Intra-metallic transition

for efficiency

AND stability

Completely different to everybody else, we at beeOLED designed the emitter around a single atom. All the light generation happens inside this one atom. No chemical bond is involved. So it's fundamentally impossible to break anything here. At the same time, the light generation of our atom is 100% efficient.
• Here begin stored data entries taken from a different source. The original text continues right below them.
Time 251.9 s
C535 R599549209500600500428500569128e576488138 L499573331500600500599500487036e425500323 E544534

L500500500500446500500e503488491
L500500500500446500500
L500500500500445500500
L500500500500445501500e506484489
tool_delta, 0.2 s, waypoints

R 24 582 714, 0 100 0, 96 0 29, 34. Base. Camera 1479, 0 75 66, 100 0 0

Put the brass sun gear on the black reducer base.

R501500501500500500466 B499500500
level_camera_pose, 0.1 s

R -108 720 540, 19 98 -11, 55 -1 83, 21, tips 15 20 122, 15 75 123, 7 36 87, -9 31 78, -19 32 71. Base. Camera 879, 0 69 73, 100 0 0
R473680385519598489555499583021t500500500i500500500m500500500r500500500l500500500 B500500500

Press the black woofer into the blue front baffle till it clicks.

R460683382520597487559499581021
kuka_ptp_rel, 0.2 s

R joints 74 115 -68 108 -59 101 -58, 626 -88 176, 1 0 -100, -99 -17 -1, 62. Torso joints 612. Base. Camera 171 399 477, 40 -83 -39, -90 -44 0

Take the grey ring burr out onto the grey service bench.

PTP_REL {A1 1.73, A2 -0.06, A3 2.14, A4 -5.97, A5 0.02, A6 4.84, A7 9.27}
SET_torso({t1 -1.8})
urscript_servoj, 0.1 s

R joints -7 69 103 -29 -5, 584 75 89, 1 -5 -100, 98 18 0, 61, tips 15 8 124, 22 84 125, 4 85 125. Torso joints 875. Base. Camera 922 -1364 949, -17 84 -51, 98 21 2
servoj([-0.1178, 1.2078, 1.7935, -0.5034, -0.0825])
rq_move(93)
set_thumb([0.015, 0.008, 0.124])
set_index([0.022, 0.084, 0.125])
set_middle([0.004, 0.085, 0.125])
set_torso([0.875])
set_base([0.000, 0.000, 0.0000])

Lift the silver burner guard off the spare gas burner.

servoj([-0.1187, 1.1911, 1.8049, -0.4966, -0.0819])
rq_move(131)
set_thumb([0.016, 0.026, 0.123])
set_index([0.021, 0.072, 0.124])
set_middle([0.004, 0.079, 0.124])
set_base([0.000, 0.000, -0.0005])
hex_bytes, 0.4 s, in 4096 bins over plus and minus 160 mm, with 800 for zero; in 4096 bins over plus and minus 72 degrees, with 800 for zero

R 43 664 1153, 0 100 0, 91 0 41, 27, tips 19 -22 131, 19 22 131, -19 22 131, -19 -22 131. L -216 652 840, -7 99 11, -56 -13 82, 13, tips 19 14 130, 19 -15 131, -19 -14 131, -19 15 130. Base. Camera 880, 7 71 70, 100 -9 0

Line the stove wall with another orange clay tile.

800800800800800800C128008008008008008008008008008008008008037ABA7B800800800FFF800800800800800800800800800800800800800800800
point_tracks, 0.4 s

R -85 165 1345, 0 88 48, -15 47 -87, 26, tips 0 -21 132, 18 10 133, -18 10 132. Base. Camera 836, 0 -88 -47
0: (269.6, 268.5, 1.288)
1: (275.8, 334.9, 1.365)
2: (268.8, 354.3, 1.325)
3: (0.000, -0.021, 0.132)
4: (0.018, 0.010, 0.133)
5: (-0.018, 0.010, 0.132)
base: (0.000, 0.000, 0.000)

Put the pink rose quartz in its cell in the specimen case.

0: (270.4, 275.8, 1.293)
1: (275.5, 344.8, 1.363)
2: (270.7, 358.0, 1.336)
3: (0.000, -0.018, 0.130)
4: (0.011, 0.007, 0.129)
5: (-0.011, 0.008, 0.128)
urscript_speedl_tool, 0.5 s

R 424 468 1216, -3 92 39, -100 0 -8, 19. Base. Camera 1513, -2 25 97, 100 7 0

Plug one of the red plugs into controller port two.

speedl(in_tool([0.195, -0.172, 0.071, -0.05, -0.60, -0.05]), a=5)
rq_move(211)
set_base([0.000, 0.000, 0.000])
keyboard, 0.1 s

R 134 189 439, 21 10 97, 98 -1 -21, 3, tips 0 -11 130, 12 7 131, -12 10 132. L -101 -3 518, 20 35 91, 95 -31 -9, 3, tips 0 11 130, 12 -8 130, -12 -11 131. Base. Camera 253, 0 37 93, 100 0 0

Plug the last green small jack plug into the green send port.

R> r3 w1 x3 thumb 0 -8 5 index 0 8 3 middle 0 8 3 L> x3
Therefore, this really is the holy grail of OLED: a highly efficient blue emitter with nearly unlimited stability potential.
Leveraging the latest advances in Europium chemistry, and by using innovative organic ligands, beeOLED developed a series of highly stabilized blue Eu(II) complexes that are sufficiently air-stable, have nearly unity photoluminescence quantum yield (PLQY) and are subliming without any decomposition. The fundamental concept revolves around a right combination of specific anions and ligands and allows for tuning the emitter colour and energy levels to fit into relevant OLED hosts.